Swap in the ds4 engine (which renders and parses DSML natively) and tool calls just work: get_weather(Taipei), structured tool_calls, first try. The takeaway: I blamed 2-bit, but the real culprit was a runtime with no DSML parser. Put it on the right engine and 2-bit uses tools fine.

Shipping it: wiring it into my agent

The last step was wiring it into the agent I use every day. The serve command is the one above; the client uses model=deepseek-chat for non-thinking mode — partly to dodge a known bug where thinking mode swallows the DSML, partly because everyday chat is snappier that way.

ds4 has one more thing I ended up loving: a KV disk cache. It writes computed prefix KV to NVMe, so the next conversation with the same opening loads straight off disk instead of recomputing. That's the load-bearing piece for "frontier model as a daily driver," so it gets its own treatment in Part 2.

Takeaways

Where the time actually went

Not the build — the tool-call misdiagnosis. I stared at "faking a tool call" output and my brain auto-filled "2-bit is too lossy," and I almost wrote that as the conclusion. What actually cracked it was reading DeepSeek-V4's encoding docs, finding DSML, and realizing the problem lived in the runtime, not the model. I jumped from an output symptom straight to a precision verdict and skipped the layer in between: did the runtime even parse this format?

Debugging takeaways

When a model "talks but can't use tools," don't reach for precision first. Check the wire format: what does this model use for tool calls, and does your runtime know it? DSML, function_calls, and OpenAI tool_calls are different wire formats — a parser mismatch shows up as "the model can't use tools," even when the model emitted everything correctly.

The one-liner

Misdiagnosis costs more than the bug. A "2-bit is too lossy" verdict sends you swapping models, raising precision, and burning download bandwidth; a "runtime is missing a parser" verdict just swaps engines. Before you call the model dumb, verify that every layer of the toolchain actually understands its output.

TL;DR

  • DeepSeek-V4-Flash (284B) runs on a single GB10: ds4 engine + asymmetric Q2 (~80GB), 15.3–15.6 tok/s.
  • The speed is a bandwidth ceiling: six configs converge on 15.6, MTP doesn't pay off under bandwidth limits, abliteration costs no speed.
  • The "acting" tool calls were a misattribution to 2-bit: the real culprit was a runtime with no DSML parser. On ds4, tool calls work.
  • Daily-driver details (KV disk cache, context engineering) are in Part 2; the Q2 quality argument is in Part 3.

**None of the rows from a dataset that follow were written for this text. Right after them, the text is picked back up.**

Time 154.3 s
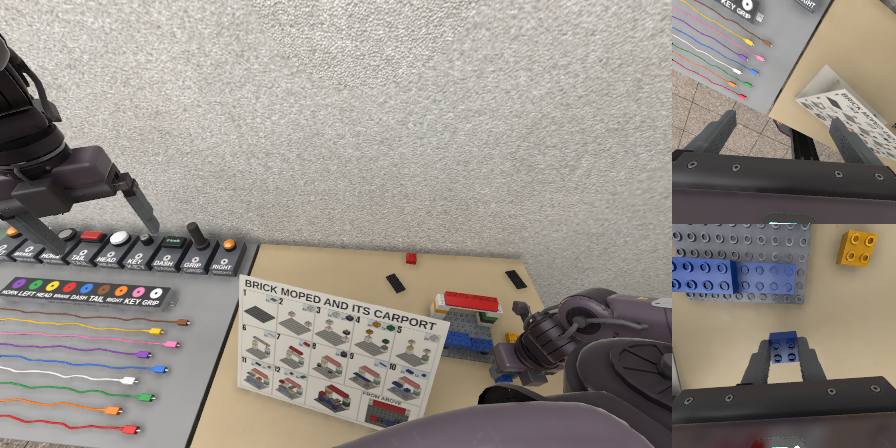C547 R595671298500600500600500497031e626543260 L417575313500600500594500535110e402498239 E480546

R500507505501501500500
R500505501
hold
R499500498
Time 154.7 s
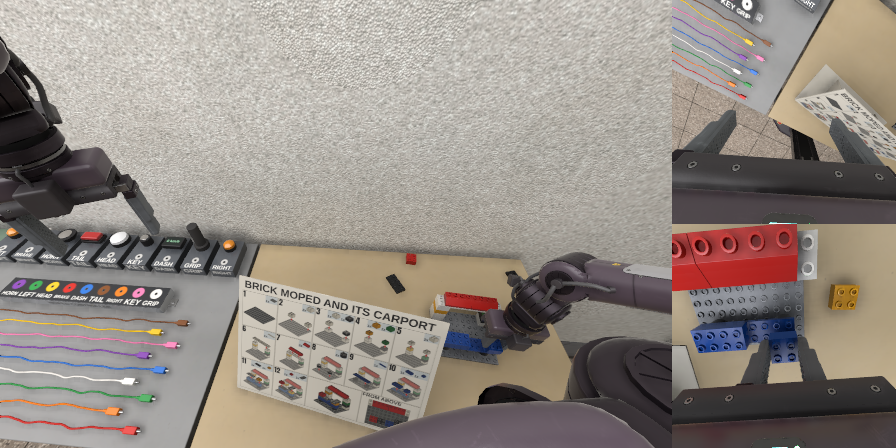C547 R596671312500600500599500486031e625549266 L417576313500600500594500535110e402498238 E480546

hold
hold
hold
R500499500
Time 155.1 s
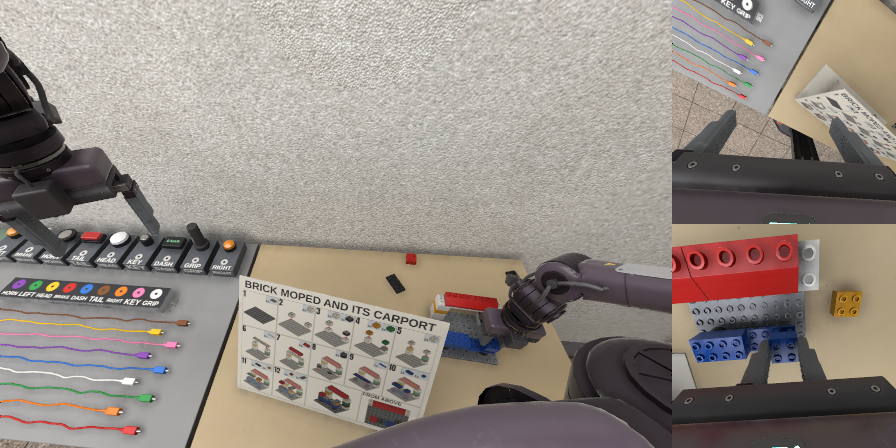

Also in this series: Part 2 — Running a 15 tok/s 284B as a daily agent brain: the settings that make it comfortable · Part 3 — Weights win: a 284B crushed to 2-bit still beats the small model that fits

FAQ

Can DeepSeek-V4-Flash run on a single DGX Spark (GB10)?
Yes, with antirez's purpose-built ds4 engine and an asymmetric Q2 GGUF (routed experts at IQ2_XXS/Q2_K, attention and output kept at Q8/F16), ~80GB total. It decodes at ~15.3–15.6 tok/s on GB10. Upstream llama.cpp won't load it — no V4 architecture loader — and vLLM only takes FP4/FP8 safetensors that don't fit on one box.
Why does DeepSeek-V4-Flash look like it can't use tools at first?
Its tool calls use DSML (XML-like markup), not JSON. The llama.cpp fork I first ran had no V4 DSML parser, so the model emitted correct DSML but the runtime treated it as plain text — which looks exactly like faking a tool call and making up the result. Swap in an engine with a DSML parser and tool calls work. It's not the 2-bit quantization.
Does Q2 quantization make the model dumb?
Depends how you quantize. DeepSeek-V4-Flash uses asymmetric Q2 — only the routed experts (huge in volume, but each handling a tiny slice of tokens) drop to 2-bit; the quality-critical layers (attention, shared experts, output head) stay at Q8/F16. I ran it as a daily agent for ~30 hours / 280 turns with zero degradation.
How fast can a 100B+ model run on GB10?
Depends on the engine. DeepSeek-V4-Flash does ~15.6 tok/s on ds4, bottlenecked by GB10's 273 GB/s feeding tens of GB of weights. But half of that 13–17 tok/s band is immature kernels, not pure bandwidth physics — an engine with native sm_121 kernels can more than double it. For interactive speed, pick a small-active ~30B MoE (~67 tok/s on NVFP4).